Data and Data Management

The information that is associated with a fossil, which is known as specimen data, is almost as important as the fossil itself.

Specimen data can help confirm the identity and age of the fossil; provide information about the paleoenvironment of the site where the fossil was found; help other researchers find the site again, so that further collections can be made; guide curators, conservators, and preparators in making decisions about how best to treat the material; and provide information on the history of collecting. Without these data, the fossil is much less “valuable” to scientists than it would otherwise be. For this reason, collection managers spend almost as much time managing data as they do looking after the fossils themselves.

Sharing data is an important form of collection access. Researchers need to get access to this information in order to make the most effective use of the collection, while members of the public rely on interpretations of the data to understand specimens that are on display.

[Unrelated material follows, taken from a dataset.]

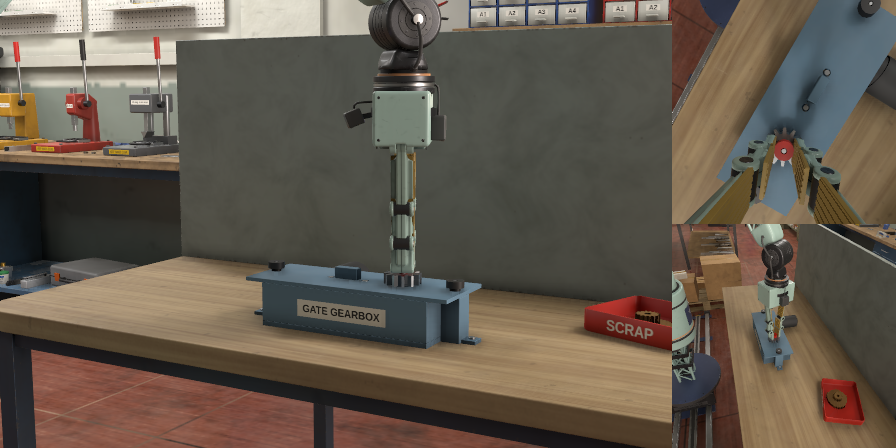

However, it’s important to remember that collections data are valuable proprietary materials. Institutions need to keep this information secure and develop policies about what information to release and under what conditions it should be shared.

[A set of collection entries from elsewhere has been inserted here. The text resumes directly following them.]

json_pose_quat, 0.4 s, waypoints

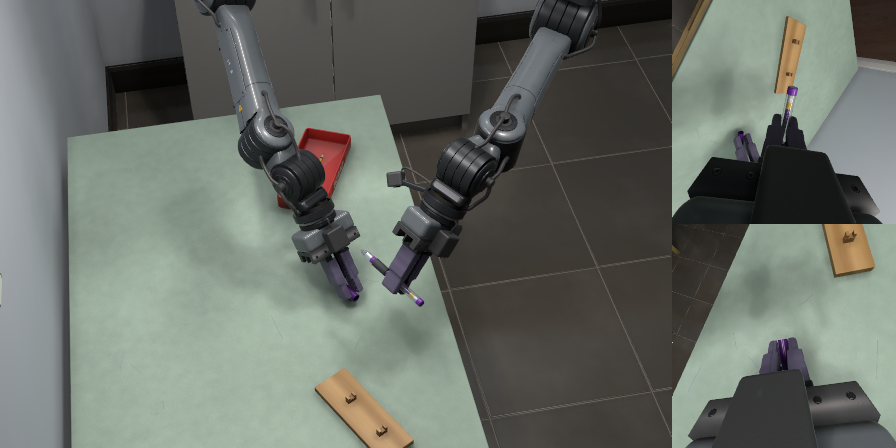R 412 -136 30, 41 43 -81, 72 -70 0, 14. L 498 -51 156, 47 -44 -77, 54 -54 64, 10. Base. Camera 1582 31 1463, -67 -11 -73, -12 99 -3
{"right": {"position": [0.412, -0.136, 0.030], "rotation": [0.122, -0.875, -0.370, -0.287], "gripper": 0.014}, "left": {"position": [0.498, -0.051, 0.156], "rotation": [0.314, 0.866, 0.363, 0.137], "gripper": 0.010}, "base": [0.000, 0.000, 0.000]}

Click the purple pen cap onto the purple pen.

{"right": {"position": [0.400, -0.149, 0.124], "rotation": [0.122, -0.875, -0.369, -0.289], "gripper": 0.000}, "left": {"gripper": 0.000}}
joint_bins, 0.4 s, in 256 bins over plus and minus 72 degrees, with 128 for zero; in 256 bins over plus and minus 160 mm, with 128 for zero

What are some important types of data?

Taxonomic data

This information relates to the identification of the fossil – what type of organism it is. This information often changes with time as the fossil is worked on by different researchers. The identification may become more detailed (e.g., down to genus and species, rather than some higher taxonomic level) or may change because new evidence that emerges during research. It is important to remember that taxonomic identifications are only opinions; for this reason, taxonomic data include not just the currently accepted name of the specimen, but also a record of all the different identifications that have been made since a specimen’s discovery – this is called a “taxonomic history.” Scientists may return to the taxonomic history many years later to get insights into why a previous researcher came to a particular conclusion about a specimen.

Locality data

This is information about the place where the specimen was found – its locality. It usually includes not just the name of the locality, but also geographic information, such as the country, state, and county where the locality is situated. Sometimes there will be more detailed information, such as coordinate data; these may include latitude and longitude, UTM or GIS coordinates, or township and range information. There may be information that is intended to help find the site, such as a narrative description (e.g., “100 yards upstream from highway bridge, at base of bluff”), annotated maps, or aerial photographs. Locality data is particularly sensitive because of the need to protect fossil sites from illegal collecting, to protect the rights of landowners, or to ensure that they remain secure from other researchers while the institution and its staff completes a multi-year research program. For this reason, it is a good idea to develop a policy that specifies the accuracy of the information can routinely be provided in response to public enquires – e.g., generally nothing more specific than county-level information.

Stratigraphic data

This is information about the geological context of the specimen. It might include the geological age of the rocks in which the fossil was found, the name of the rock formation, or more specific, narrative information about the position of the fossil within the site (e.g., “2 meters below the purple layer”). Stratigraphic data are important because they allow researchers to relate the fossil and the site where it was found to other fossils and fossil localities locally, nationally, or internationally.

Contextual information

Data about the immediate surroundings of the fossil – for example, was it found in association with other specimens, what was the orientation of the specimen within a level or quarry, or were there differences between the matrix surrounding the fossil and the rocks in the rest the site. Contextual information can be very important in understanding the environment in which the organism lived and died, as well as the taphonomy or paleoecology of the specimen.

Provenance data

This is information how the specimen was obtained. It could be the name of the person who collected the specimen and the date when they found it. Alternatively, it might relate to a gift or donation, or a specimen purchase. As well as being important for dealing with later questions of ownership (see Acquiring) provenance data can provide a link between the specimen and archival information like field notes, journals, or correspondence which may be an important source of additional information about the fossil.

Treatment history

This is a record of what has been done to a specimen since its discovery in terms of preparation, sampling, or repair. Treatment histories are vital because they let future workers determine what changes have been made to the specimen and what features of the specimen may have been altered or lost. They may also reveal the source of problems that can arise, for example from the use of inappropriate materials, which can guide preparators or conservators in making repairs or treatments.  It might also include information about photographs taken, CT images or laser surface scans, etc.

Legacy data

These are pieces of information that are no longer in active use, but may still be important to our understanding of the specimen. For example, if a fossil is given a new catalog number, it is important to keep a record of the old number – it may have been cited in a publication, or referred to in important historical correspondence.  Collectors’ field numbers are important pieces of legacy data; they link the specimen to field notes, which may provide essential locality or stratigraphic data that has not been recorded elsewhere.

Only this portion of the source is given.